Conforme a inveja e a mágoa profanas foram consumindo o Grão Mestre, tornava-se crescente seu desejo de frear os avanços maçônicos de nosso protagonista. Até que, num belo dia, o Grão Mestre encontrou o que procurava. Um Irmão foi até ele para contar um pequeno ocorrido envolvendo nosso protagonista que, aos olhos daquele inconfidente, tratava-se de atitude cabível de discussão e, quem sabe, até mesmo punição.
Era exatamente o que o Grão Mestre queria e precisava. Já com tudo tramado e arquitetado em sua mente pouco maçônica, ele conseguiu distorcer o incidente de tal forma a ponto de interpretá-lo como uma infração gravíssima, perseguindo e promovendo uma campanha difamatória contra nosso Irmão e gerando constrangimentos e transtornos a ele e a toda sua Loja. Para conseguir o que almejava, a manipulação da questão pelo Grão Mestre foi tamanha, que foi como transformar meia dúzia de passos discretos em uma procissão em praça pública.
Não faltavam Irmãos de outras Lojas que procuravam nosso protagonista para consolá-lo com palavras de apoio, todos se dizendo revoltados com o abuso de autoridade e energia investida pelo Grão Mestre nesse caso em particular. Porém, o repúdio só não era maior do que o medo que tinham das represálias daquele governante com luvas de ferro.
Mesmo grato pelas demonstrações de apreço de tantos Irmãos, nosso Irmão se entristecia a cada contato, a cada visita. Provavelmente, ele compartilhava do mesmo sentimento e opinião que dominaram Martin Luther King Jr., quando este registrou que “nossas vidas começam a acabar no dia em que nos calamos sobre as coisas que importam” e “no final, nós nos lembraremos não das palavras de nossos inimigos, mas do silêncio de nossos amigos”.

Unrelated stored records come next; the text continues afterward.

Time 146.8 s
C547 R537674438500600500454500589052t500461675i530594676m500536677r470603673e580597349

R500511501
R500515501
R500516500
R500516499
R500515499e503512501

Seguindo em frente, nosso Irmão protagonista enfrentou a acusação, ladeado por fiéis irmãos de sua Loja. Encarou o processo de cabeça erguida, defendendo-se como se estivesse num processo justo, mesmo sabendo que se tratava de uma tocaia cuidadosamente preparada pelo Grão Mestre para que ele não escapasse. E, logicamente, não escapou.
Entretanto, o tempo é o senhor da razão. Em dez anos, lá estará nosso protagonista, pesquisando, escrevendo, pois o lobo pode perder seus dentes, mas nunca sua natureza. Já o Grão Mestre, ah, esse nem sequer seu nome será lembrado.
Essa é a história da vida maçônica de William Preston, nascido em 1742, iniciado em 1763, que teve seu livro, “Illustrations of Masonry”, publicado em 1772, e respondeu a um processo disciplinar maçônico em 1777. Um dos personagens mais notáveis e respeitados na história da Maçonaria em todo o mundo, cuja obra influenciou quase todos os rituais maçônicos praticados atualmente. Foi também de Preston que partiu a iniciativa das Lojas saírem das tavernas e construírem espaços próprios.
É como diz o velho adágio: “um povo que não conhece sua história está condenado a repeti-la”. Dedico essa história a todos os Irmãos “prestonianos”.